6 Moves Putin’s Russia Could Make in Its Old Stomping Ground

Luke Coffey /

Russia’s invasion of eastern Ukraine and annexation of Crimea have left many wondering: Where next for Moscow?

While no one can read Russian President Vladimir Putin’s mind, we can examine historical precedent to construct feasible scenarios for future Russian action. Here, we’ll review six such scenarios, each reflecting three assumptions regarding how Putin sees Russia’s role in the world:

Assumption 1: The West today is dealing with an imperial Russia and not a Cold War Russia. Putin’s vision for Russia is closer to that of the czars than that of the rulers of the Soviet Union, meaning he is more interested in expanding Russian military, economic, and political influence than spreading an ideology.

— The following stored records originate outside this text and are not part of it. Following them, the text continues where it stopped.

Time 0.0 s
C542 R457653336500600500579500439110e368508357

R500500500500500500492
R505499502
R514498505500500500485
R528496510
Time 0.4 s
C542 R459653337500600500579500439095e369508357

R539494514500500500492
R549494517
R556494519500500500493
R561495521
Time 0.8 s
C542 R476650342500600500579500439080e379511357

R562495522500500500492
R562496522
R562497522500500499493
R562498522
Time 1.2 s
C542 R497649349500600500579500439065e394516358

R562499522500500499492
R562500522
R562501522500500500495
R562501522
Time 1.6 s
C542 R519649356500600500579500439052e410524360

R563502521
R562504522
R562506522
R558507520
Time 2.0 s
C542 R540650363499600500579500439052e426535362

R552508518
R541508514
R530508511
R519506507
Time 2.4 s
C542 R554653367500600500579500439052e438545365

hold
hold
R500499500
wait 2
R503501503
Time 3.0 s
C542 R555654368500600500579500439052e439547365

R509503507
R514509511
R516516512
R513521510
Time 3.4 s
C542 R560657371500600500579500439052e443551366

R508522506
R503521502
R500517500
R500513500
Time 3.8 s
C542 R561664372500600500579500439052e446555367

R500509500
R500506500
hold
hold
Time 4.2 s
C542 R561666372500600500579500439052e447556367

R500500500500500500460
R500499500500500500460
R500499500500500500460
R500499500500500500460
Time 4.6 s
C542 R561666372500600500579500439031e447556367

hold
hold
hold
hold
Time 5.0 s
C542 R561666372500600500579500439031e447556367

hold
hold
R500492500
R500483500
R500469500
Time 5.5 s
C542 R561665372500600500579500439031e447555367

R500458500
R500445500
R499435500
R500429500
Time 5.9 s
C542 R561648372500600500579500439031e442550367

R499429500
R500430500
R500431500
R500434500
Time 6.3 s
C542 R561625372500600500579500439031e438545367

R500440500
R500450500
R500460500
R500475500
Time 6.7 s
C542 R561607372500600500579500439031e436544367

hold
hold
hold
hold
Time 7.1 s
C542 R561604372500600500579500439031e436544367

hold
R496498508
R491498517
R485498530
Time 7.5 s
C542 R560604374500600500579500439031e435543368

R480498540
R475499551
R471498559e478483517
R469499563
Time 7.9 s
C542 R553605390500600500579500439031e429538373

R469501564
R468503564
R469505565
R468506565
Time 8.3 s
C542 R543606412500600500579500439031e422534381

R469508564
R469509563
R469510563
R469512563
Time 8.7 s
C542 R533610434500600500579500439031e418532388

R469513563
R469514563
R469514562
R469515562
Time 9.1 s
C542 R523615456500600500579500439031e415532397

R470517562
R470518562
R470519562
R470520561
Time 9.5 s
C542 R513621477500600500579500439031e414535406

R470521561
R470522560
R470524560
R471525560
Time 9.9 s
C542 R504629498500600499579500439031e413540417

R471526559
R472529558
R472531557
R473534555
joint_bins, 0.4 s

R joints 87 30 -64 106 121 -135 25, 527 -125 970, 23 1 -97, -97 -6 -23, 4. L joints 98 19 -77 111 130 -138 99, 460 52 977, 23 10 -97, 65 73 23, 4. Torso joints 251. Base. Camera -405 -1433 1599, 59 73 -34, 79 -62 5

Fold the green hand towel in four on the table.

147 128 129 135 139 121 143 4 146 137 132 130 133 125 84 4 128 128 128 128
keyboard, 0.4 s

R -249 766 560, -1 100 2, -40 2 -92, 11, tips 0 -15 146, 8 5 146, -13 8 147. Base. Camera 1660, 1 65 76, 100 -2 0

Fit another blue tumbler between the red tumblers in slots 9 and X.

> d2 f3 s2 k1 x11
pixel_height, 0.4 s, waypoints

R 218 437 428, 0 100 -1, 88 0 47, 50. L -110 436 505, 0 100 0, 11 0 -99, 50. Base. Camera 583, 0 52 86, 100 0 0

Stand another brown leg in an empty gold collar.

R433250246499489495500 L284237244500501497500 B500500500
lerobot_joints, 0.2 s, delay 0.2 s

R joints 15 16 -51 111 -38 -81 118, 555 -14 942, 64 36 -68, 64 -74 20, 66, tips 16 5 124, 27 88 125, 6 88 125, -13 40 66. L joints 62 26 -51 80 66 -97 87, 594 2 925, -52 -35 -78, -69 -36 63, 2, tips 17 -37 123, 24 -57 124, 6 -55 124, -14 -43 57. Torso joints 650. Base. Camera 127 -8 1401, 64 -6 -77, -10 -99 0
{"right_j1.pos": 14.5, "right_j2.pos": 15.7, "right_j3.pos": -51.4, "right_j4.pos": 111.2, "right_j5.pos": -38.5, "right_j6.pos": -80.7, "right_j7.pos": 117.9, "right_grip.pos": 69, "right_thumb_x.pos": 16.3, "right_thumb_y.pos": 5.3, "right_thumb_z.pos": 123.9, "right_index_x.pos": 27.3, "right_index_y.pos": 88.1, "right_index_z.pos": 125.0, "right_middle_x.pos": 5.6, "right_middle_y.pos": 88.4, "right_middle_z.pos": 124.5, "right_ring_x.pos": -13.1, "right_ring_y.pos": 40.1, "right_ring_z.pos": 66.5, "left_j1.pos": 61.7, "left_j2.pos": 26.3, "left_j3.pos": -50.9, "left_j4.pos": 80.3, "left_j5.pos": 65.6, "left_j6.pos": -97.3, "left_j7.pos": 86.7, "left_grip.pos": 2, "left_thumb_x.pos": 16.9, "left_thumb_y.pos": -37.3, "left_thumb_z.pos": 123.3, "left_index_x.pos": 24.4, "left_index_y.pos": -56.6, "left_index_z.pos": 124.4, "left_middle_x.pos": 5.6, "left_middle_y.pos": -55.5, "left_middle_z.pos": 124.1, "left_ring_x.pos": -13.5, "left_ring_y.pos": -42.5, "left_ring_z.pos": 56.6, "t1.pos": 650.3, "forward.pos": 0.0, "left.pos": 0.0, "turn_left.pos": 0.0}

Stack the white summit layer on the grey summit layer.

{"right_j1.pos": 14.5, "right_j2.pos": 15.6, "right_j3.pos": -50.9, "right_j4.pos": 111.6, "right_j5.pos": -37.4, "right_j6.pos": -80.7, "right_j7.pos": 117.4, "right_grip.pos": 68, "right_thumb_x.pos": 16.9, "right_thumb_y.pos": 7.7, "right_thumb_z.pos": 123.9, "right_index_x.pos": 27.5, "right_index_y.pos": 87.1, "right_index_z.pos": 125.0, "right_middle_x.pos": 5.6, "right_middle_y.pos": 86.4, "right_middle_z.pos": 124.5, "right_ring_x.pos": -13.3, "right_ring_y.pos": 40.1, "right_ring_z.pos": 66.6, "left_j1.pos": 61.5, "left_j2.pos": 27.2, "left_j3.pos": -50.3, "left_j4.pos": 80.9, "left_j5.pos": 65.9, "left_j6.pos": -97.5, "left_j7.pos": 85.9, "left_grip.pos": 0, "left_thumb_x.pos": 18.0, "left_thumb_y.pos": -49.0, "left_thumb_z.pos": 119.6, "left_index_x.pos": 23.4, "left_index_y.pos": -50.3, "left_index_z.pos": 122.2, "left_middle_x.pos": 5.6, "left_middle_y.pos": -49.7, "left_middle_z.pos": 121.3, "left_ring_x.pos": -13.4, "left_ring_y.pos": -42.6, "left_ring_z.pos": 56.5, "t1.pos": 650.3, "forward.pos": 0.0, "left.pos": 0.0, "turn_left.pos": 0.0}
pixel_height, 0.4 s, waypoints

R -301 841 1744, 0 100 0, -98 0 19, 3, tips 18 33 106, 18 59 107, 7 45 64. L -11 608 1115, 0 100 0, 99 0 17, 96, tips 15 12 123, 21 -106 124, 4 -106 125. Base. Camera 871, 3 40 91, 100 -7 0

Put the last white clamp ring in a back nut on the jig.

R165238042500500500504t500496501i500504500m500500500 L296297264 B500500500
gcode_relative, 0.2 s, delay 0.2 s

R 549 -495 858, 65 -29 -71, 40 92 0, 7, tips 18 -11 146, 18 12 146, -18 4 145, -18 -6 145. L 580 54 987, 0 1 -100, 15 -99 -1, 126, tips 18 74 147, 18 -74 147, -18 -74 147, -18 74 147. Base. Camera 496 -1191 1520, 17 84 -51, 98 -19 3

Assumption 2: Putin is willing to use military force to protect “compatriots”—those loosely defined as ethnic Russians, Russian speakers, and other groups sharing cultural, religious, or historical ties to Russia but residing outside Russia’s contemporary borders.

Assumption 3: Given current geopolitical circumstances, it is unlikely (albeit not impossible) that Putin will risk a total war with the United States by invading a NATO member. Non-NATO options for intervention are available across Eastern Europe and Eurasia—options that would allow Putin to reveal the West as ineffectual and disunited without automatically triggering a full-scale war with the alliance.

So what are these non-NATO scenarios?

Some involve direct threats to U.S. national interests; others raise only indirect threats. However, all six share one common theme: Russia exerts influence beyond its present borders but still inside its old imperial frontiers.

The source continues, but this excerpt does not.